People who enjoy film titles with a clear and consistent continuity ... look away! The titles for the "Rambo" movies in production order, the only true order in which to watch them, may break a piece of your brain and render you unable to go about your daily life. 

  • First Blood (1982)
  • Rambo: First Blood Part II (1985)
  • Rambo III (1988)
  • Rambo (2008)
  • Rambo: Last Blood (2019)

Of course, there is some method to the madness here. The first movie is based on the 1972 novel "First Blood" by David Morrell, so of course it has that title. It was only after that film's smash success, when the lead character's name started becoming its own kind of shorthand, that the "Rambo" series started becoming the "Rambo" series. 

That first film also stands beyond the rest of the series in other key ways, too. Despite that '82 release year, it's very much a remnant of '70s New Hollywood cinema: a character-driven, cynical, dark-as-hell drama about a broken man navigating a broken nation. Director Ted Kotcheff takes the material seriously, and John Rambo — haunted Vietnam War veteran battling PTSD and also the dumbass cops who targeted him for just existing — is an unforgettable antihero, played unforgettably by Sylvester Stallone.

In the original book, Rambo dies by suicide. The film's original ending followed suit. But that changed. Rambo survived. And a franchise was born. If you want to only watch a single "Rambo" movie, the only one that is truly, undeniably good without several asterisks, "First Blood" is the one to watch. From there, it gets complicated. 
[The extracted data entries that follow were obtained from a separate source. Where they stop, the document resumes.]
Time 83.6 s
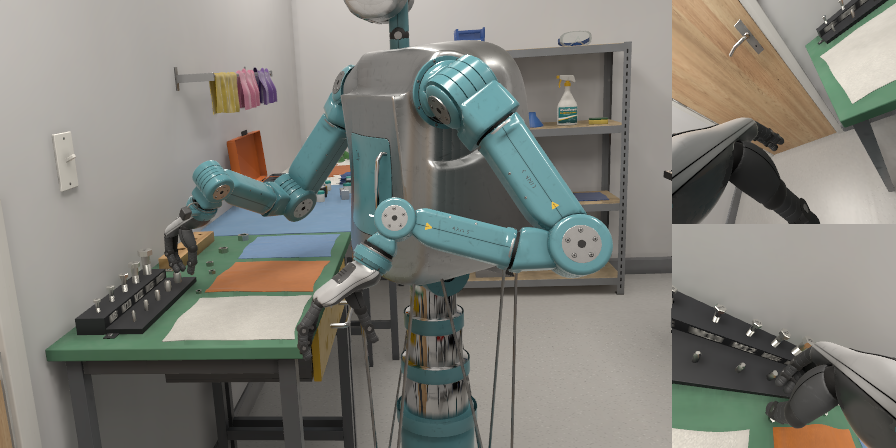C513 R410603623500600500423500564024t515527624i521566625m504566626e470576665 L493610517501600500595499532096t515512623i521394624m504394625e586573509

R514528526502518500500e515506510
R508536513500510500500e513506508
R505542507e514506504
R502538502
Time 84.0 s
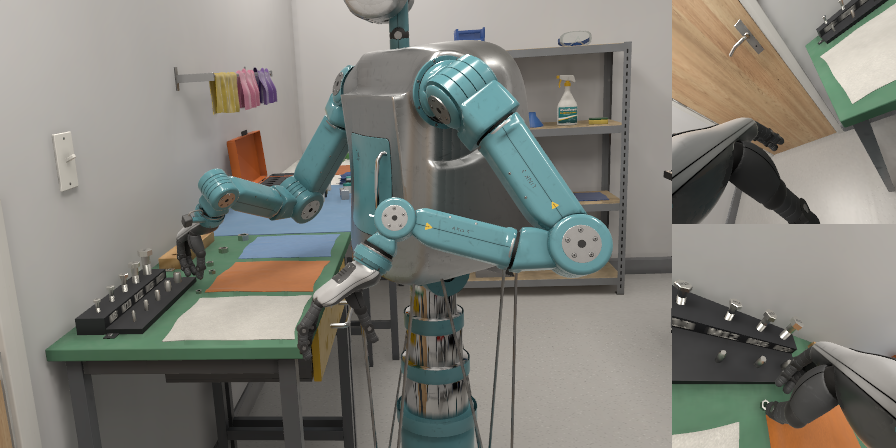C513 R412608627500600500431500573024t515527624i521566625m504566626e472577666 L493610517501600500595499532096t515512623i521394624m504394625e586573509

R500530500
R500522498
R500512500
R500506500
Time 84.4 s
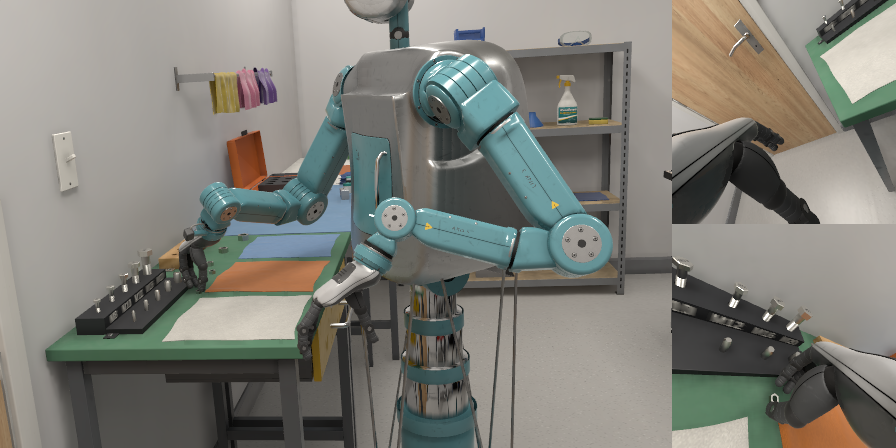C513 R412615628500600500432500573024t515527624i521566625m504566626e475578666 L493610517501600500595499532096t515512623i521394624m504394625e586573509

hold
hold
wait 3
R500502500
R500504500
A franchise at war with itself

By the time "Rambo: First Blood Part II" went into production, the political atmosphere in the United States, and in Hollywood, had changed. American audiences didn't want a movie about the sins of their nation and the men we abandoned after throwing them into a needless war. They wanted a movie about an unstoppable American badass who could win every battle and solve every problem. With muscles and machine guns, of course. The "Rambo" series took a hard turn to the right, going jingoistic. It went even harder with "Rambo III," a film that plays like a two-hour propaganda video dead-set on ending the Cold War. Between that and "Rocky IV," Sylvester Stallone made a habit out of transforming once humble characters into the fists of the Reagan administration. No matter your political beliefs, the results are fascinating — watching the broken man in "First Blood" go from barely surviving to shooting down a Soviet helicopter with a bow and arrow in just three films is a surreal experience. 

After a 20 year break, Stallone returned to the series, this time stepping into the director's chair. The bafflingly titled "Rambo" is an odd film, a throwback to the first movie in terms of scale and intimacy, but also an action film with a bloodlust so powerful that it makes the original sequels look positively tame. The politics of the fourth film are all over the place, messy and muddled (perhaps by design, to reflect an older Rambo's lack of direction and contentment), but it's an undeniably effective film, especially for action fans who like their fight scenes to have a distinct horror edge. 

In 2019, Stallone closed out the series with "Rambo: Last Blood," a staggeringly bad movie whose knee-jerk, reactionary politics are as ugly as anything in the original sequels. Time has allowed us to view "Rambo: First Blood Part II" and "Rambo III" with enough distance to roll our eyes more than wince. "Last Blood," with its Mexican villains and border fears, is too fresh to enjoy on a historical level and too ugly to embrace as an action movie. Let's revisit this one in a decade or two, when it becomes an interesting artifact. Only then will we be able to fully and properly study all five films. Goodness knows there's a lot going on here.